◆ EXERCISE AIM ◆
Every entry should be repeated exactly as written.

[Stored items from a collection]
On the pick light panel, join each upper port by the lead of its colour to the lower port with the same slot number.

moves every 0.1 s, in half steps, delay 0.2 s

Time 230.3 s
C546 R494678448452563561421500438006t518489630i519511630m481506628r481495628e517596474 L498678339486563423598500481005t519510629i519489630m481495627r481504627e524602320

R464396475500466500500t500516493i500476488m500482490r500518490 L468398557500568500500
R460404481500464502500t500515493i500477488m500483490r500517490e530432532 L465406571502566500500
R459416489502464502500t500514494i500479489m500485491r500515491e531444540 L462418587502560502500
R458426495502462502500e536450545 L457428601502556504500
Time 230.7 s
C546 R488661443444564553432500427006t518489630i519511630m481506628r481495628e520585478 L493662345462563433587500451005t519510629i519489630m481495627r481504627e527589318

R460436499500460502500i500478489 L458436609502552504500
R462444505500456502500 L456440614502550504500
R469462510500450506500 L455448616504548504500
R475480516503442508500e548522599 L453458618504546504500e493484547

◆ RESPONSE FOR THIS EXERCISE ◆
On the pick light panel, join each upper port by the lead of its colour to the lower port with the same slot number.

moves every 0.1 s, in half steps, delay 0.2 s

Time 230.3 s
C546 R494678448452563561421500438006t518489630i519511630m481506628r481495628e517596474 L498678339486563423598500481005t519510629i519489630m481495627r481504627e524602320

R464396475500466500500t500516493i500476488m500482490r500518490 L468398557500568500500
R460404481500464502500t500515493i500477488m500483490r500517490e530432532 L465406571502566500500
R459416489502464502500t500514494i500479489m500485491r500515491e531444540 L462418587502560502500
R458426495502462502500e536450545 L457428601502556504500
Time 230.7 s
C546 R488661443444564553432500427006t518489630i519511630m481506628r481495628e520585478 L493662345462563433587500451005t519510629i519489630m481495627r481504627e527589318

R460436499500460502500i500478489 L458436609502552504500
R462444505500456502500 L456440614502550504500
R469462510500450506500 L455448616504548504500
R475480516503442508500e548522599 L453458618504546504500e493484547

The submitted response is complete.